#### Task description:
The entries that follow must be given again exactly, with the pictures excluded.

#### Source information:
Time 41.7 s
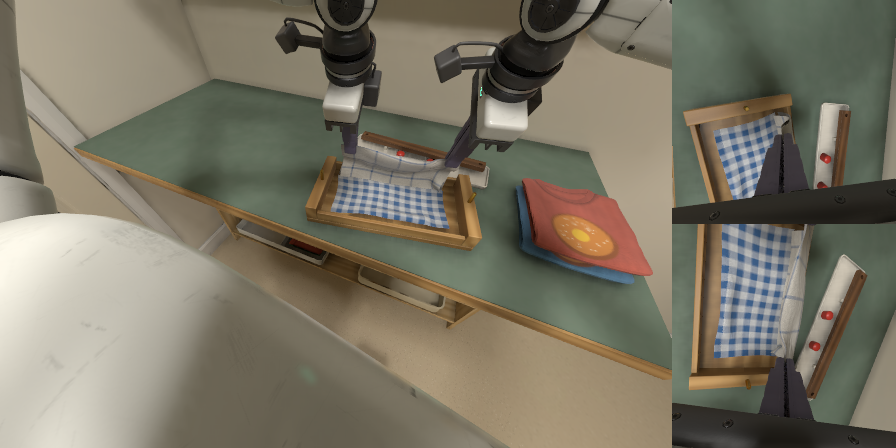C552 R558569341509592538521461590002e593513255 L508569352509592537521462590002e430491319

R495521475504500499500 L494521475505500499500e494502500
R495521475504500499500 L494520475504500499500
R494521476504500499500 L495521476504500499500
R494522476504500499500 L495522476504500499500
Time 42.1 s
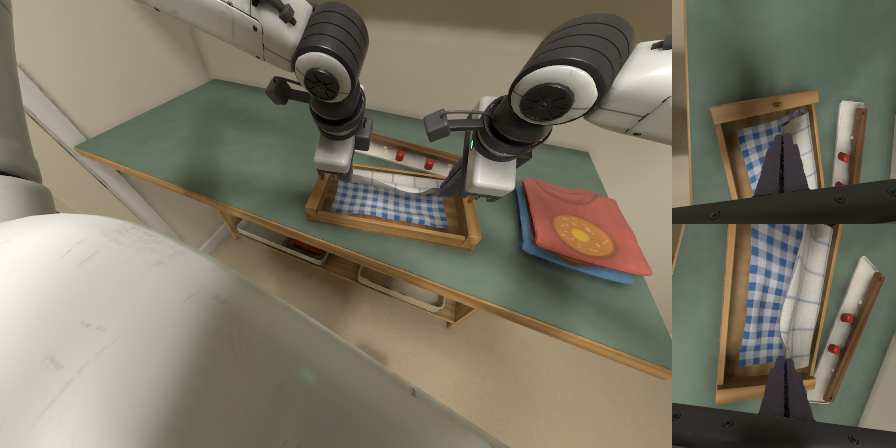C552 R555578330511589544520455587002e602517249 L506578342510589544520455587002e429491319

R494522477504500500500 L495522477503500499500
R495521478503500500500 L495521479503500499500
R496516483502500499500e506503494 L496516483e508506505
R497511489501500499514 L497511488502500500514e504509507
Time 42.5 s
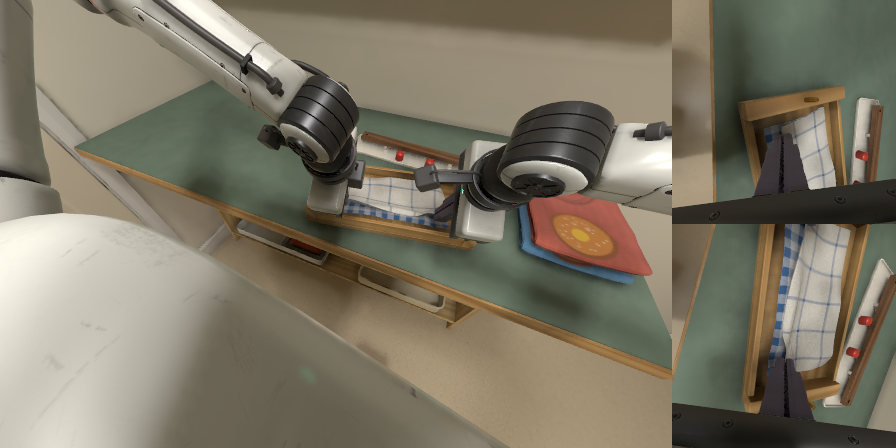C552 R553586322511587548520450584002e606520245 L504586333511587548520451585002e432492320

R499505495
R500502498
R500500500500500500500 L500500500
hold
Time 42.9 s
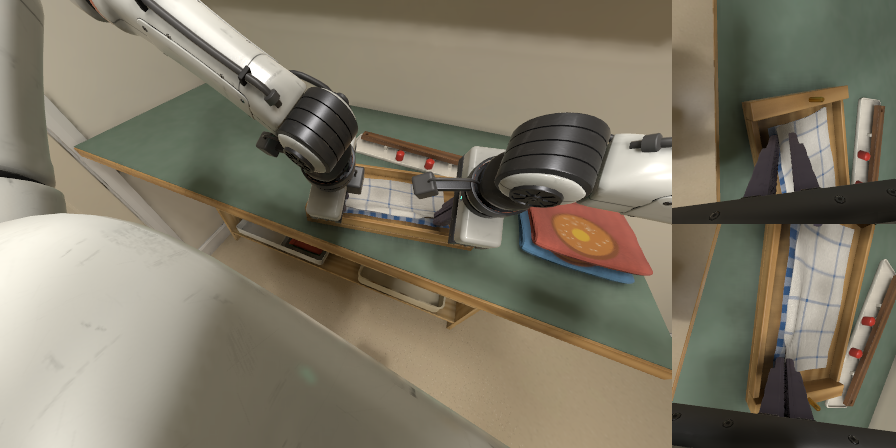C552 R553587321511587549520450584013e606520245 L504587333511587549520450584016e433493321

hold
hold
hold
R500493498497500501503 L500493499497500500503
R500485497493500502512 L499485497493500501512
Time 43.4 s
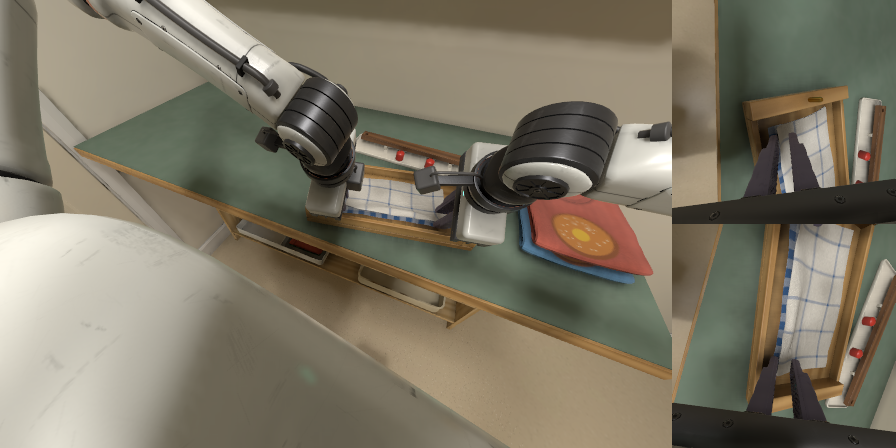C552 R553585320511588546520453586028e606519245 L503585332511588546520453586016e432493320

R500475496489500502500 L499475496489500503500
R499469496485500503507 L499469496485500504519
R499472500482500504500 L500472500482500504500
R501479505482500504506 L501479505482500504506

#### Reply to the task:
Time 41.7 s
C552 R558569341509592538521461590002e593513255 L508569352509592537521462590002e430491319

R495521475504500499500 L494521475505500499500e494502500
R495521475504500499500 L494520475504500499500
R494521476504500499500 L495521476504500499500
R494522476504500499500 L495522476504500499500
Time 42.1 s
C552 R555578330511589544520455587002e602517249 L506578342510589544520455587002e429491319

R494522477504500500500 L495522477503500499500
R495521478503500500500 L495521479503500499500
R496516483502500499500e506503494 L496516483e508506505
R497511489501500499514 L497511488502500500514e504509507
Time 42.5 s
C552 R553586322511587548520450584002e606520245 L504586333511587548520451585002e432492320

R499505495
R500502498
R500500500500500500500 L500500500
hold
Time 42.9 s
C552 R553587321511587549520450584013e606520245 L504587333511587549520450584016e433493321

hold
hold
hold
R500493498497500501503 L500493499497500500503
R500485497493500502512 L499485497493500501512
Time 43.4 s
C552 R553585320511588546520453586028e606519245 L503585332511588546520453586016e432493320

R500475496489500502500 L499475496489500503500
R499469496485500503507 L499469496485500504519
R499472500482500504500 L500472500482500504500
R501479505482500504506 L501479505482500504506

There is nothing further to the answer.